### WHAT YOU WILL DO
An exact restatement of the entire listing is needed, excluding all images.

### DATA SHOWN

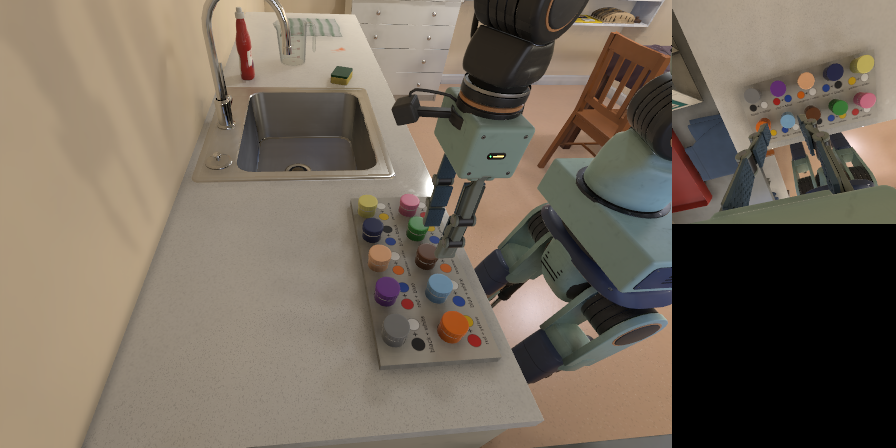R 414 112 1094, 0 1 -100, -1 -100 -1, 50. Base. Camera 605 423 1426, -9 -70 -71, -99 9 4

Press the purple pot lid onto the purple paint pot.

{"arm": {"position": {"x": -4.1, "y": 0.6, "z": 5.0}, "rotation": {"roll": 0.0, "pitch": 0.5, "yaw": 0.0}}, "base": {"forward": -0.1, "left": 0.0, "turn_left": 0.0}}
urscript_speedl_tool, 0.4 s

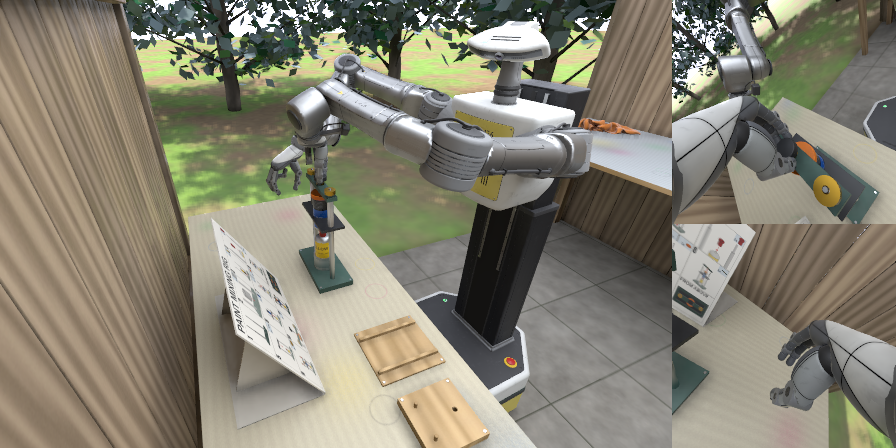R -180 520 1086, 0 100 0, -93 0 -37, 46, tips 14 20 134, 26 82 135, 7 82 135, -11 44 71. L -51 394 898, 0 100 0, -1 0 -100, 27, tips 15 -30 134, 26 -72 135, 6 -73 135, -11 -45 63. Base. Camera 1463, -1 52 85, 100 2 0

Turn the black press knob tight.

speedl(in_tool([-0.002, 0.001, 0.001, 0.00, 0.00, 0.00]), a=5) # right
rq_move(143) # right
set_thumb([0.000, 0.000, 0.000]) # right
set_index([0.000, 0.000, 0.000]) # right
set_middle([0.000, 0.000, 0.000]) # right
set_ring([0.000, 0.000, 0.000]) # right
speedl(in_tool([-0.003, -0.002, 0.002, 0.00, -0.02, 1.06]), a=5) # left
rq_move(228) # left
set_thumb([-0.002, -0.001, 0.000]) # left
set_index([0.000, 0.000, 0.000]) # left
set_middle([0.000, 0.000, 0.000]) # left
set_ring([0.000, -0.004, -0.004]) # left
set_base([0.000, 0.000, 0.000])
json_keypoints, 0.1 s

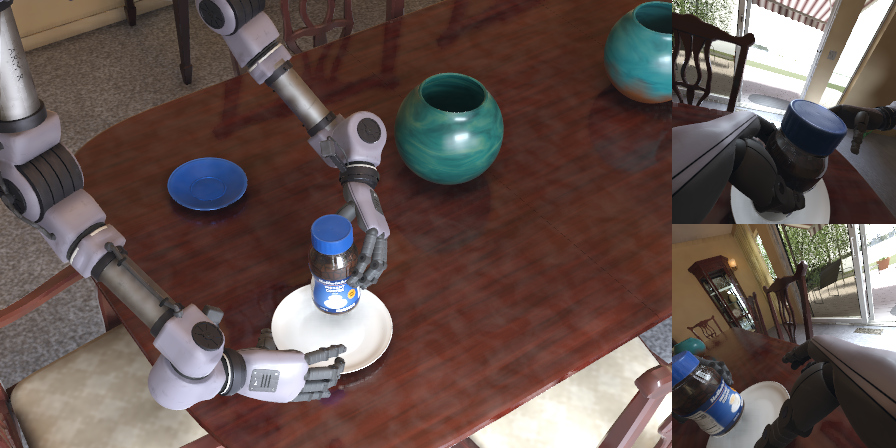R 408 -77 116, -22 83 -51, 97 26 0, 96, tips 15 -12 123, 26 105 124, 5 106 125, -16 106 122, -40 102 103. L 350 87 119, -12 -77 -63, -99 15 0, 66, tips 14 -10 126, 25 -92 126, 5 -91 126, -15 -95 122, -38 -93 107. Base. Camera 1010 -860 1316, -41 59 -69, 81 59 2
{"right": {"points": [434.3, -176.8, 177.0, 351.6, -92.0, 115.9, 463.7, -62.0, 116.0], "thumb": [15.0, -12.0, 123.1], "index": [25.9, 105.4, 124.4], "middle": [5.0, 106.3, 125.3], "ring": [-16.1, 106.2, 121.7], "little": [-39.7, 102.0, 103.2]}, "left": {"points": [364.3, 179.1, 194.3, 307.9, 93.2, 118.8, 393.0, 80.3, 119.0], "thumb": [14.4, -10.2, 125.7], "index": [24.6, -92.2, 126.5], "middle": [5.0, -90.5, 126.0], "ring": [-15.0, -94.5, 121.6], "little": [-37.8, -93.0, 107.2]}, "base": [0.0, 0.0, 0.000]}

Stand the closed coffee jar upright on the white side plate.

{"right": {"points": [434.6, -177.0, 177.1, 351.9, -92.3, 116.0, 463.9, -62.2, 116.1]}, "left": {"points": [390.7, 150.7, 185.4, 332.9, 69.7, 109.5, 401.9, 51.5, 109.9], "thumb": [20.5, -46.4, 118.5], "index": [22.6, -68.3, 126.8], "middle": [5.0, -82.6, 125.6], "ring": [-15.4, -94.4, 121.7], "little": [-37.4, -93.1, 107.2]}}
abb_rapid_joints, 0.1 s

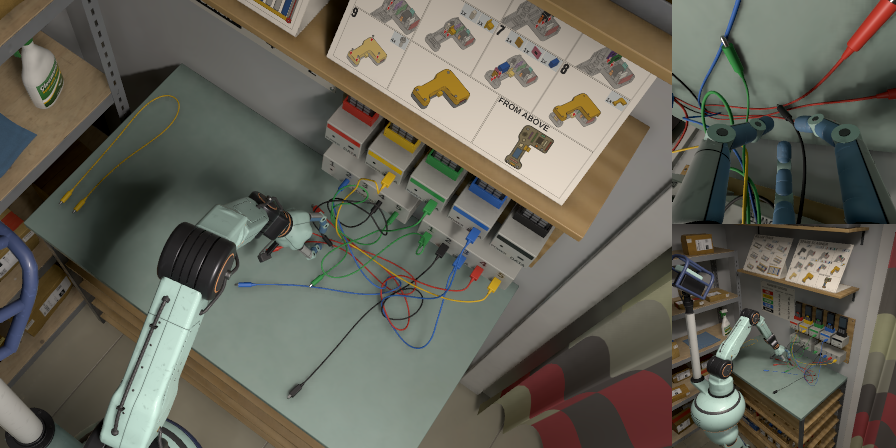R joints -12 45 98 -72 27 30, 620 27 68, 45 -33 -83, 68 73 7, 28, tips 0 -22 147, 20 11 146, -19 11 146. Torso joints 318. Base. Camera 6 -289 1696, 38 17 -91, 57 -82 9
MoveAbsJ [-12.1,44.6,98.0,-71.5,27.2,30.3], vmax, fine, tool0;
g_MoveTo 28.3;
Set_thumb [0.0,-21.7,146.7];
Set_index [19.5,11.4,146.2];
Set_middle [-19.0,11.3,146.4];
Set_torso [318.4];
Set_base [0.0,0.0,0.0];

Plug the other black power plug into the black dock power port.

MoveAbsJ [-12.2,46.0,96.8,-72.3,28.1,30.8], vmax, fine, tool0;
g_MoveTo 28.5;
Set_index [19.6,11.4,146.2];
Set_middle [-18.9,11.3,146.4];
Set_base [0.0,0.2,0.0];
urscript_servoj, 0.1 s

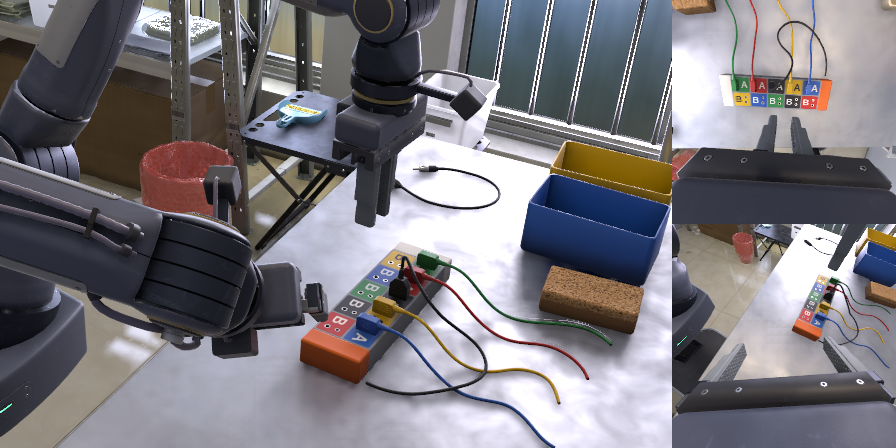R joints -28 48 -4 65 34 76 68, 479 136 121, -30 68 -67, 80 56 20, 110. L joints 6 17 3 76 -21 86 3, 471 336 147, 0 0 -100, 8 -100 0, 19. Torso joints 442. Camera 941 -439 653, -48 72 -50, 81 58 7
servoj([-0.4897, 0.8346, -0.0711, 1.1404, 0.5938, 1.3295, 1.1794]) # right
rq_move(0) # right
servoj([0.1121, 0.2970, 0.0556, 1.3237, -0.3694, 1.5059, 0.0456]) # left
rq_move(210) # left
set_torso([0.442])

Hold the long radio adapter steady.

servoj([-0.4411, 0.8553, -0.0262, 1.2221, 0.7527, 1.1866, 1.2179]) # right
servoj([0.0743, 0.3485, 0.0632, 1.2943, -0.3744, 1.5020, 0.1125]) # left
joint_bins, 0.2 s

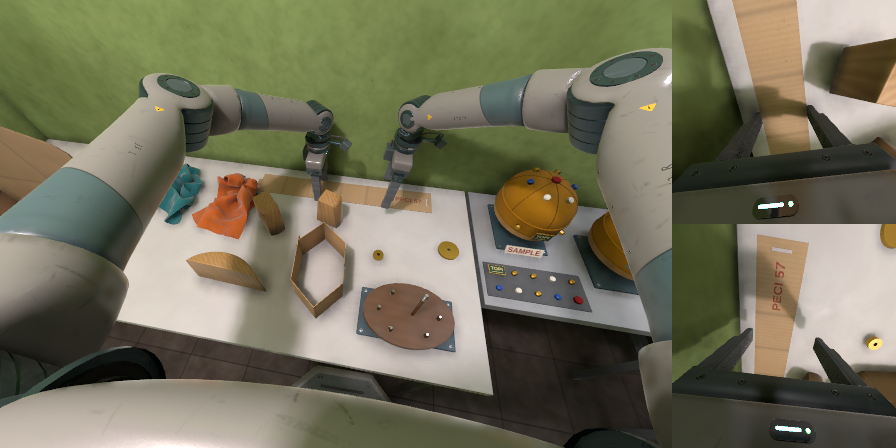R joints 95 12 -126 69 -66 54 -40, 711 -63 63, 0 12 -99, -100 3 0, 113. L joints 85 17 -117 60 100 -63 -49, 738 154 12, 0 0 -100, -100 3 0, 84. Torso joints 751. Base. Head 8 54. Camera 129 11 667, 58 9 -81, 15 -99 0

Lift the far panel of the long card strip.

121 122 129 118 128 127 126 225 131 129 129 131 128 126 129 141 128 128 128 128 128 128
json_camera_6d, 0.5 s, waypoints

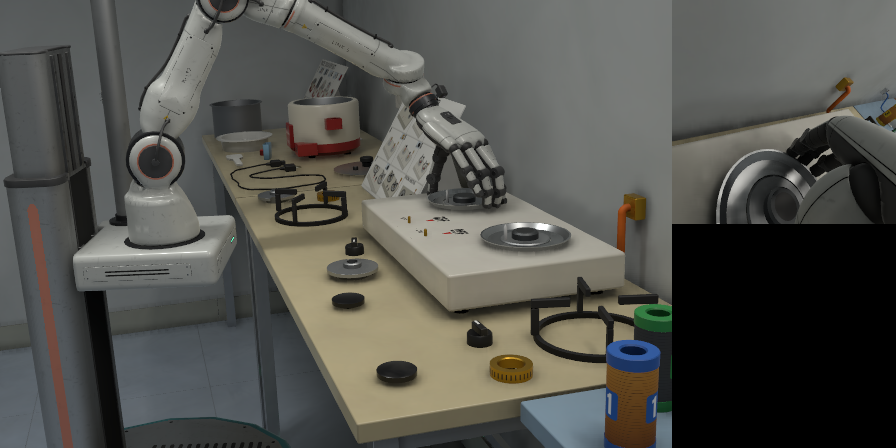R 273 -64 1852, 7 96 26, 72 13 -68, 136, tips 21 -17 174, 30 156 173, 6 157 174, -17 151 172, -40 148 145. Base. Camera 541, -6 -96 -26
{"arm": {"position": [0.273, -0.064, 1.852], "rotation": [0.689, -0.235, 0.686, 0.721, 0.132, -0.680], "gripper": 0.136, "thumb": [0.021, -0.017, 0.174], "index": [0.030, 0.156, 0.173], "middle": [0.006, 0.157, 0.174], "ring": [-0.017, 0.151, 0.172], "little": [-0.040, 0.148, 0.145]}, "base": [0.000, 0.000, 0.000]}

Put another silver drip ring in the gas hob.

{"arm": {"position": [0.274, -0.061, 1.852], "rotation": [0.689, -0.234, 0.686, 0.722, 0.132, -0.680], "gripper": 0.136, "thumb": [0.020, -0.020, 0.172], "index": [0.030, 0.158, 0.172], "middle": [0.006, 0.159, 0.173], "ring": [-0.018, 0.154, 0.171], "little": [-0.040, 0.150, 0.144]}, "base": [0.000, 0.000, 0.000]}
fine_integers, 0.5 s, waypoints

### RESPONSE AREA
R 414 112 1094, 0 1 -100, -1 -100 -1, 50. Base. Camera 605 423 1426, -9 -70 -71, -99 9 4

Press the purple pot lid onto the purple paint pot.

{"arm": {"position": {"x": -4.1, "y": 0.6, "z": 5.0}, "rotation": {"roll": 0.0, "pitch": 0.5, "yaw": 0.0}}, "base": {"forward": -0.1, "left": 0.0, "turn_left": 0.0}}
urscript_speedl_tool, 0.4 s

R -180 520 1086, 0 100 0, -93 0 -37, 46, tips 14 20 134, 26 82 135, 7 82 135, -11 44 71. L -51 394 898, 0 100 0, -1 0 -100, 27, tips 15 -30 134, 26 -72 135, 6 -73 135, -11 -45 63. Base. Camera 1463, -1 52 85, 100 2 0

Turn the black press knob tight.

speedl(in_tool([-0.002, 0.001, 0.001, 0.00, 0.00, 0.00]), a=5) # right
rq_move(143) # right
set_thumb([0.000, 0.000, 0.000]) # right
set_index([0.000, 0.000, 0.000]) # right
set_middle([0.000, 0.000, 0.000]) # right
set_ring([0.000, 0.000, 0.000]) # right
speedl(in_tool([-0.003, -0.002, 0.002, 0.00, -0.02, 1.06]), a=5) # left
rq_move(228) # left
set_thumb([-0.002, -0.001, 0.000]) # left
set_index([0.000, 0.000, 0.000]) # left
set_middle([0.000, 0.000, 0.000]) # left
set_ring([0.000, -0.004, -0.004]) # left
set_base([0.000, 0.000, 0.000])
json_keypoints, 0.1 s

R 408 -77 116, -22 83 -51, 97 26 0, 96, tips 15 -12 123, 26 105 124, 5 106 125, -16 106 122, -40 102 103. L 350 87 119, -12 -77 -63, -99 15 0, 66, tips 14 -10 126, 25 -92 126, 5 -91 126, -15 -95 122, -38 -93 107. Base. Camera 1010 -860 1316, -41 59 -69, 81 59 2
{"right": {"points": [434.3, -176.8, 177.0, 351.6, -92.0, 115.9, 463.7, -62.0, 116.0], "thumb": [15.0, -12.0, 123.1], "index": [25.9, 105.4, 124.4], "middle": [5.0, 106.3, 125.3], "ring": [-16.1, 106.2, 121.7], "little": [-39.7, 102.0, 103.2]}, "left": {"points": [364.3, 179.1, 194.3, 307.9, 93.2, 118.8, 393.0, 80.3, 119.0], "thumb": [14.4, -10.2, 125.7], "index": [24.6, -92.2, 126.5], "middle": [5.0, -90.5, 126.0], "ring": [-15.0, -94.5, 121.6], "little": [-37.8, -93.0, 107.2]}, "base": [0.0, 0.0, 0.000]}

Stand the closed coffee jar upright on the white side plate.

{"right": {"points": [434.6, -177.0, 177.1, 351.9, -92.3, 116.0, 463.9, -62.2, 116.1]}, "left": {"points": [390.7, 150.7, 185.4, 332.9, 69.7, 109.5, 401.9, 51.5, 109.9], "thumb": [20.5, -46.4, 118.5], "index": [22.6, -68.3, 126.8], "middle": [5.0, -82.6, 125.6], "ring": [-15.4, -94.4, 121.7], "little": [-37.4, -93.1, 107.2]}}
abb_rapid_joints, 0.1 s

R joints -12 45 98 -72 27 30, 620 27 68, 45 -33 -83, 68 73 7, 28, tips 0 -22 147, 20 11 146, -19 11 146. Torso joints 318. Base. Camera 6 -289 1696, 38 17 -91, 57 -82 9
MoveAbsJ [-12.1,44.6,98.0,-71.5,27.2,30.3], vmax, fine, tool0;
g_MoveTo 28.3;
Set_thumb [0.0,-21.7,146.7];
Set_index [19.5,11.4,146.2];
Set_middle [-19.0,11.3,146.4];
Set_torso [318.4];
Set_base [0.0,0.0,0.0];

Plug the other black power plug into the black dock power port.

MoveAbsJ [-12.2,46.0,96.8,-72.3,28.1,30.8], vmax, fine, tool0;
g_MoveTo 28.5;
Set_index [19.6,11.4,146.2];
Set_middle [-18.9,11.3,146.4];
Set_base [0.0,0.2,0.0];
urscript_servoj, 0.1 s

R joints -28 48 -4 65 34 76 68, 479 136 121, -30 68 -67, 80 56 20, 110. L joints 6 17 3 76 -21 86 3, 471 336 147, 0 0 -100, 8 -100 0, 19. Torso joints 442. Camera 941 -439 653, -48 72 -50, 81 58 7
servoj([-0.4897, 0.8346, -0.0711, 1.1404, 0.5938, 1.3295, 1.1794]) # right
rq_move(0) # right
servoj([0.1121, 0.2970, 0.0556, 1.3237, -0.3694, 1.5059, 0.0456]) # left
rq_move(210) # left
set_torso([0.442])

Hold the long radio adapter steady.

servoj([-0.4411, 0.8553, -0.0262, 1.2221, 0.7527, 1.1866, 1.2179]) # right
servoj([0.0743, 0.3485, 0.0632, 1.2943, -0.3744, 1.5020, 0.1125]) # left
joint_bins, 0.2 s

R joints 95 12 -126 69 -66 54 -40, 711 -63 63, 0 12 -99, -100 3 0, 113. L joints 85 17 -117 60 100 -63 -49, 738 154 12, 0 0 -100, -100 3 0, 84. Torso joints 751. Base. Head 8 54. Camera 129 11 667, 58 9 -81, 15 -99 0

Lift the far panel of the long card strip.

121 122 129 118 128 127 126 225 131 129 129 131 128 126 129 141 128 128 128 128 128 128
json_camera_6d, 0.5 s, waypoints

R 273 -64 1852, 7 96 26, 72 13 -68, 136, tips 21 -17 174, 30 156 173, 6 157 174, -17 151 172, -40 148 145. Base. Camera 541, -6 -96 -26
{"arm": {"position": [0.273, -0.064, 1.852], "rotation": [0.689, -0.235, 0.686, 0.721, 0.132, -0.680], "gripper": 0.136, "thumb": [0.021, -0.017, 0.174], "index": [0.030, 0.156, 0.173], "middle": [0.006, 0.157, 0.174], "ring": [-0.017, 0.151, 0.172], "little": [-0.040, 0.148, 0.145]}, "base": [0.000, 0.000, 0.000]}

Put another silver drip ring in the gas hob.

{"arm": {"position": [0.274, -0.061, 1.852], "rotation": [0.689, -0.234, 0.686, 0.722, 0.132, -0.680], "gripper": 0.136, "thumb": [0.020, -0.020, 0.172], "index": [0.030, 0.158, 0.172], "middle": [0.006, 0.159, 0.173], "ring": [-0.018, 0.154, 0.171], "little": [-0.040, 0.150, 0.144]}, "base": [0.000, 0.000, 0.000]}
fine_integers, 0.5 s, waypoints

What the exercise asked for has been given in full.